Кроме «пуалю» [10] и проституток, в кафе кишмя кишели большевики, и, должен признаться, в их идеях мне виделся какой-то смысл — по крайней мере после третьего стакана «Шато д’Икем». После Кантиньи, где среди расплавленного металла Алвин Платт бестолково размахивал культей и истошно вопил «мамочка!», я начал задаваться теми же вопросами, что и большевики, например: «Зачем нам эта война?» Когда я сказал им, что родился в бедной семье, они все так ужасно оживились; я не чувствовал себя такой важной шишкой с тех самых пор, как меня взяли в армию. Я даже сунул этим ребятам несколько франков, а они немедленно записали меня в свою организацию, обозвав унтер-офицером.

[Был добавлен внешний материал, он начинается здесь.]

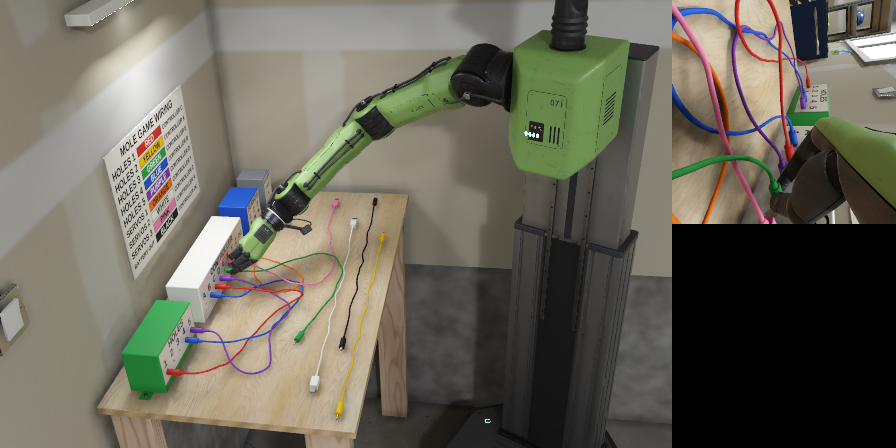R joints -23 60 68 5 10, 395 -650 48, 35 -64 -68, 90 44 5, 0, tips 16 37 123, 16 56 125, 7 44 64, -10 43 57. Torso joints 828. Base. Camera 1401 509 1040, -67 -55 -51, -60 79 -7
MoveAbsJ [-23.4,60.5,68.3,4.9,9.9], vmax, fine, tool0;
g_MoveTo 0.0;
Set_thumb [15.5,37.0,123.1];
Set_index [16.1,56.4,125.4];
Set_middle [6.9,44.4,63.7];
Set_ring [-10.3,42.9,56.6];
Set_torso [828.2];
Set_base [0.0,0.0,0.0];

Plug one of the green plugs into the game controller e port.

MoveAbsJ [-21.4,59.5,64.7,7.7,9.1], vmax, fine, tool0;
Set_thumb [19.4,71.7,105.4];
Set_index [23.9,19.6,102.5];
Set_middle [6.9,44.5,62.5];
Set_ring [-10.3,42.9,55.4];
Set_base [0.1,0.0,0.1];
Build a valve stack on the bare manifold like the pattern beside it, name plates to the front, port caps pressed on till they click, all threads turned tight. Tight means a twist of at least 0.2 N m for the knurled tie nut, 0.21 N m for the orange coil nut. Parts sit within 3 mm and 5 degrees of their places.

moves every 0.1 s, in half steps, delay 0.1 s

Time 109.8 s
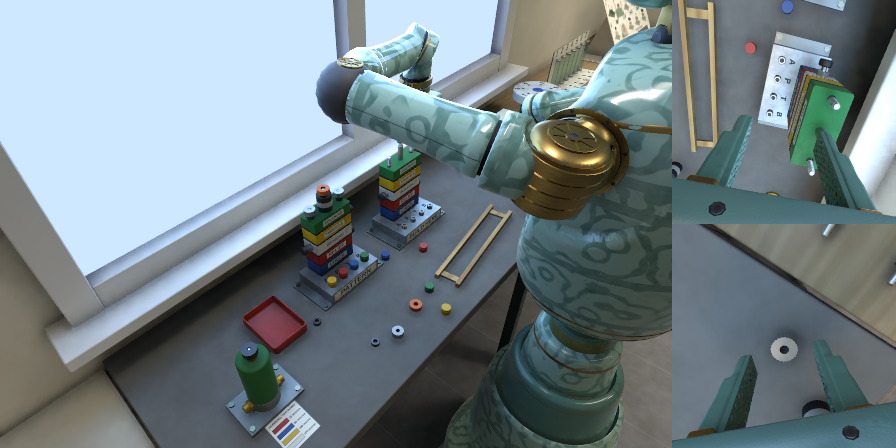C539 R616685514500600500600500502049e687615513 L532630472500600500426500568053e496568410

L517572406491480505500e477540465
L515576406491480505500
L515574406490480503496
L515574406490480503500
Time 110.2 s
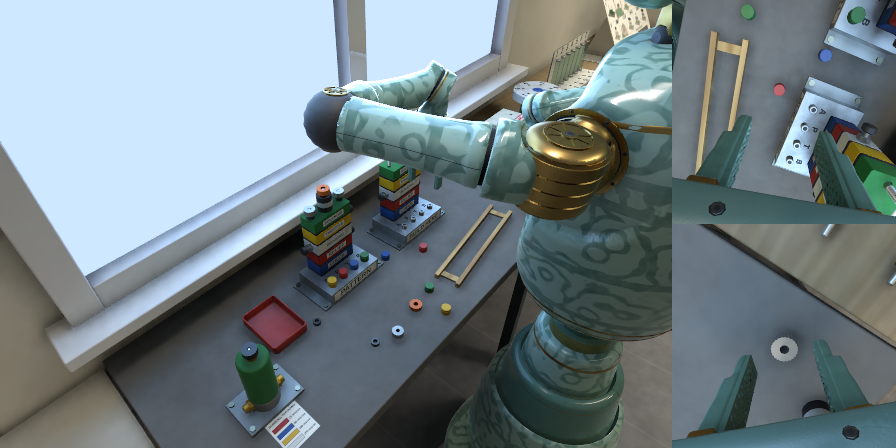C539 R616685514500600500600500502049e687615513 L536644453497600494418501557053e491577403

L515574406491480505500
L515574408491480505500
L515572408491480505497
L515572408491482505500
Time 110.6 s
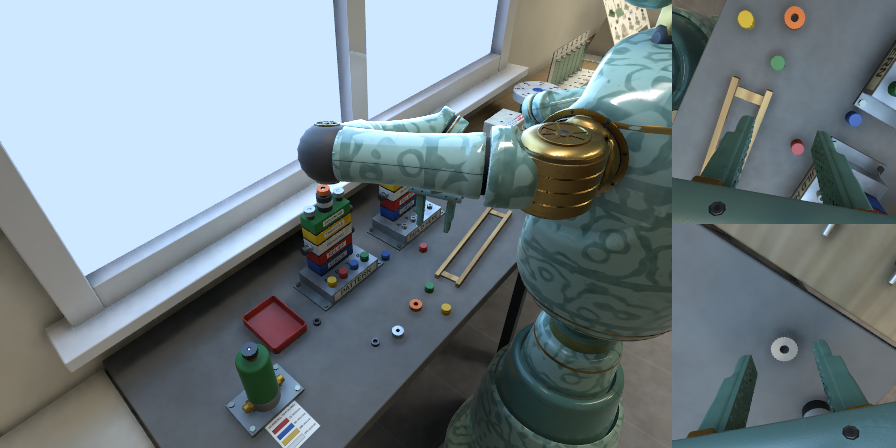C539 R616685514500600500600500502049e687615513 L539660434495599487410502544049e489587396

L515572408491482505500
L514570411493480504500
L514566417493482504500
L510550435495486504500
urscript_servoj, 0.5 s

Так что теперь у меня было два звания: рядовой Американского экспедиционного корпуса и младший капрал Международного Братства Пролетарских Ветеранов, или черт их знает как они там себя называли.
На третью ночь безостановочного кружения по дешевым публичным домам я поспорил с одной из тамошних разбитных девок. Фифи — я всегда называл их «Фифи» — решила, что во второй заход обслужила меня особенно, это было как-то связано с ее ртом, bouche [11], и теперь требовала с меня двадцать франков вместо обычных десяти. Эти дамочки видели в каждом пехотинце мешок с деньгами. В Бар-ле-Дюк только и слышно было «les Americains, beaucoup d’argent» [12].
— Dix francs [13], — сказал я.
— Vingt [14], — настаивала Фифи.
Глаза у нее были неподвижные, как две дохлые улитки. Волосы — цвета дерьма голштинской коровы.
— Dix.
— Vingt — или говорить патруль, что ты меня порвал, — пригрозила Фифи.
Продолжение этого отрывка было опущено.